Dr. Terrence Roberts to Speak at NSSSA Luncheon Constitution A – NSSSA Members Only

Dr. Terrence Roberts,

At the age of fifteen, Terrence Roberts, along with eight other black teenagers, faced daily harassment to integrate Central High School in Little Rock, in 1957. These courageous students became known to the nation as the Little Rock Nine.

A graduate of California State University at (BA), and UCLA (MSW), Dr. Roberts obtained his Ph.D. in psychology from Southern Illinois University in Carbondale, Illinois. He is now a professor in the Master's in Psychology Program at Antioch University.

A much sought after speaker, Dr. Roberts also heads a management consultant group dedicated to improving human relations in the workplace. Since 1998 he has been the official desegregation consultant for the Little Rock, Arkansas School District, and provides similar services to school districts around the nation.

Throwing off the yoke

(From the Memphis Daily News- Dr. Roberts - after presentation at Facing History Dinner)

By 1955, the Little Rock School Board had decided to cooperate with the high court's decision, submitting a plan for gradual integration starting in the 1958 school year, which would begin in September 1957. The plan was approved unanimously.

By then, the NAACP had registered the Little Rock Nine to attend Central High.

However, segregationists threatened to protest and block the students' entry into the school. Gov. Orval Faubus responded by sending the Arkansas National Guard to support the segregationists. Then, President Dwight Eisenhower got involved, eventually dispatching federal troops to enforce the integration effort and protect the students.

The U.S. Army's 101st Airborne Division remained at the school for the rest of the year, until the school board canceled the 1959 school year rather than integrate.

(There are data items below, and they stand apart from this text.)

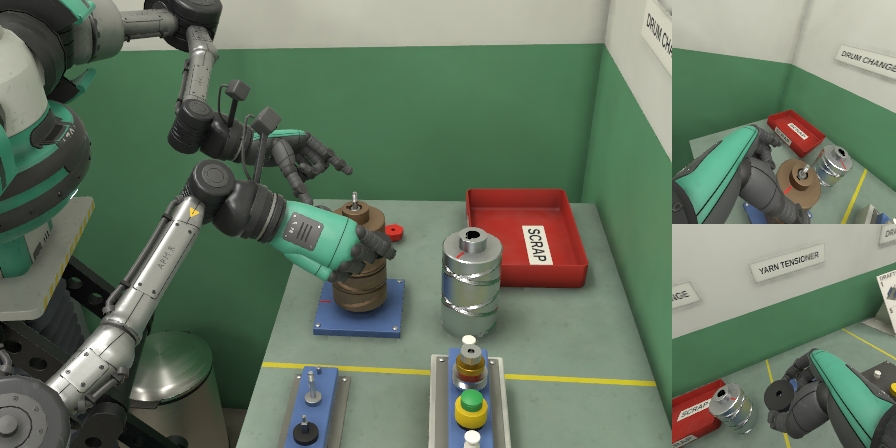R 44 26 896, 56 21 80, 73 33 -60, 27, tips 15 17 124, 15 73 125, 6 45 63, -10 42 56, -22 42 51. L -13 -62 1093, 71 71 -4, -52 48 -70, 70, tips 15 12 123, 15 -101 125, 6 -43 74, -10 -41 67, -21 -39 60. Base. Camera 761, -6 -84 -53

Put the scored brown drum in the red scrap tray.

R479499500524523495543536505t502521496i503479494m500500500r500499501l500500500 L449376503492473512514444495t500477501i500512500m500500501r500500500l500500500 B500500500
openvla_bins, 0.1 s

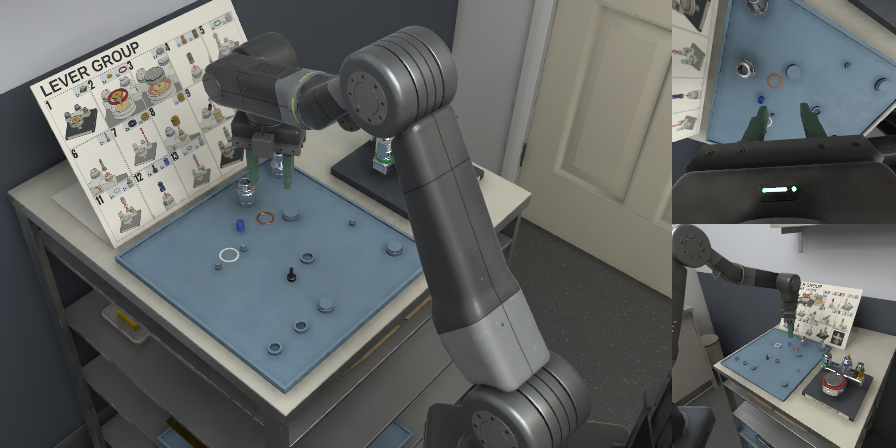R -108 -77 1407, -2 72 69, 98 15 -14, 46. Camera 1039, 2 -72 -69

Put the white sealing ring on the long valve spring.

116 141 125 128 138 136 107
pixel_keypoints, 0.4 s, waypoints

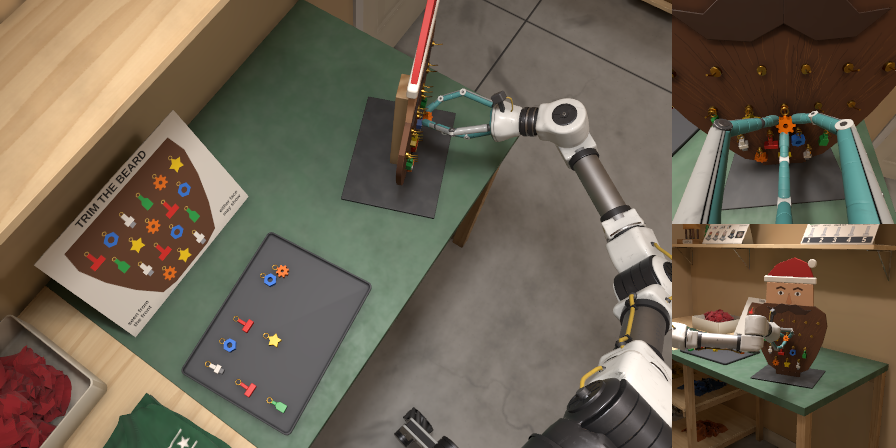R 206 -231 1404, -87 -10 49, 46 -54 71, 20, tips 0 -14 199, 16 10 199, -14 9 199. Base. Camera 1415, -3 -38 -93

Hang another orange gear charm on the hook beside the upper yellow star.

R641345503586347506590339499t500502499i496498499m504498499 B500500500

And while Little Rock's high schools reopened a year later as integrated institutions, Roberts and the other members of the Little Rock Nine - Minnijean Brown, Elizabeth Echford, Ernest Green, Thelma Mothershed, Melba Patillo, Gloria Ray, Jefferson Thomas and Carlotta Walls - took the beating of their lives and made history in the process.

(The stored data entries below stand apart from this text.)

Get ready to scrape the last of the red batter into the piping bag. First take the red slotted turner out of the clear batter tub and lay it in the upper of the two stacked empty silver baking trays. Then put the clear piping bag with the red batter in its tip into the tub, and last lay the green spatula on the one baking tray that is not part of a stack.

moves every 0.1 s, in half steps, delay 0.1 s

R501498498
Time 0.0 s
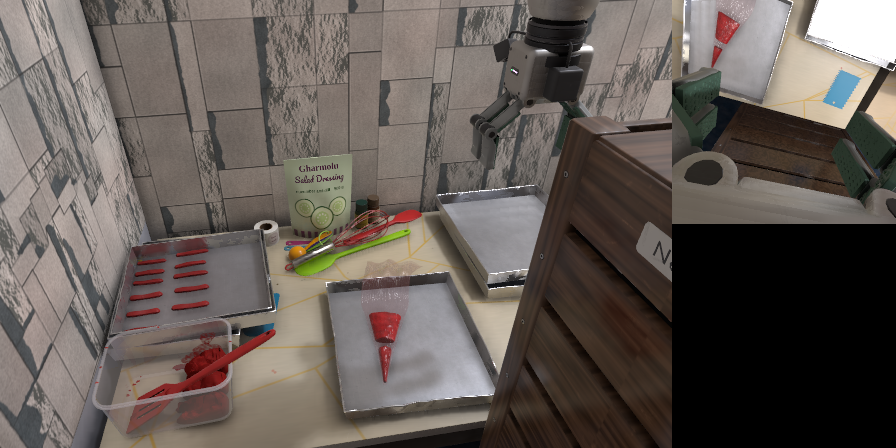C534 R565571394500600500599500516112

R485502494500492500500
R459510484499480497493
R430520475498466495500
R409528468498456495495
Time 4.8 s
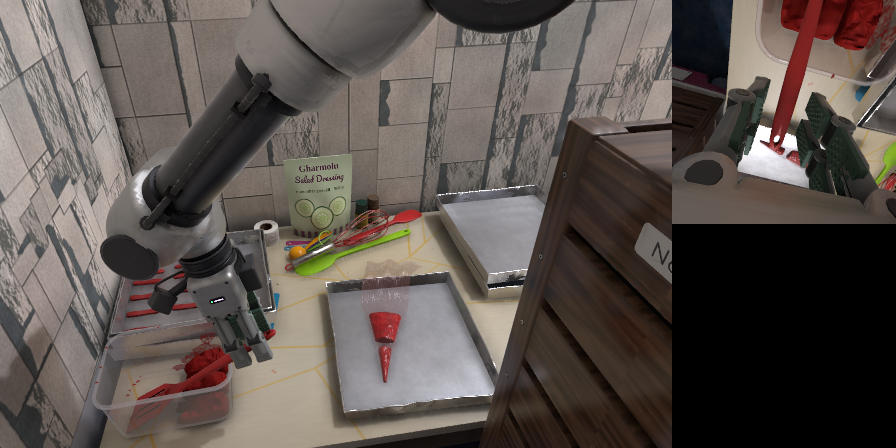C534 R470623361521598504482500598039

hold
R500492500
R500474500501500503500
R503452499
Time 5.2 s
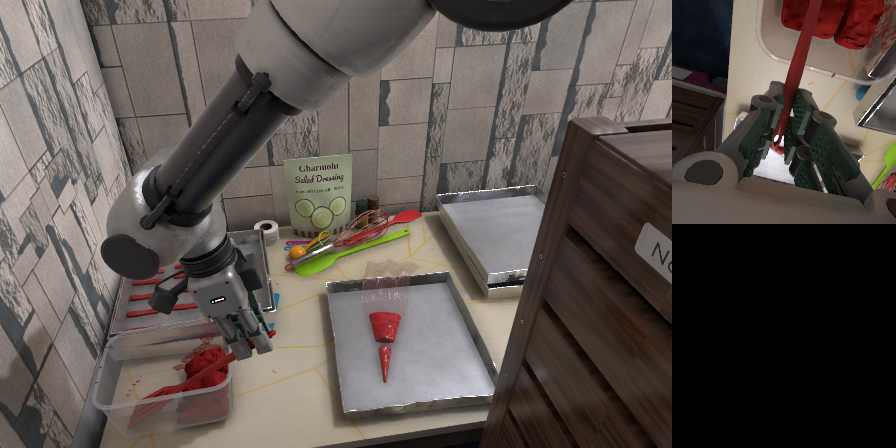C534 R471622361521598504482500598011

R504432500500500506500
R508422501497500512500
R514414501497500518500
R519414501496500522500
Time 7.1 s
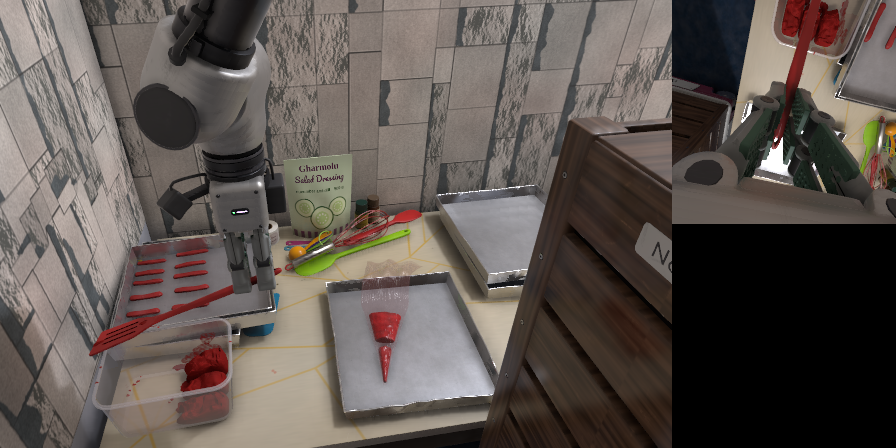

"We were not insane," Roberts said. "We were simply desperate. We knew life under those conditions was virtually no life at all."

Even though he and the others were just teenagers and didn't fully realize the path on which they were about to set their feet, they decided to stand firm without resorting to violence.

On some level, they knew that trying to cut through more than 300 years of second-class citizenship wasn't going to be easy.

"If you understand what's going on, you don't have to respond in kind," he said. "To give in to that primitive impulse to fight would have been joining those folks on their own level."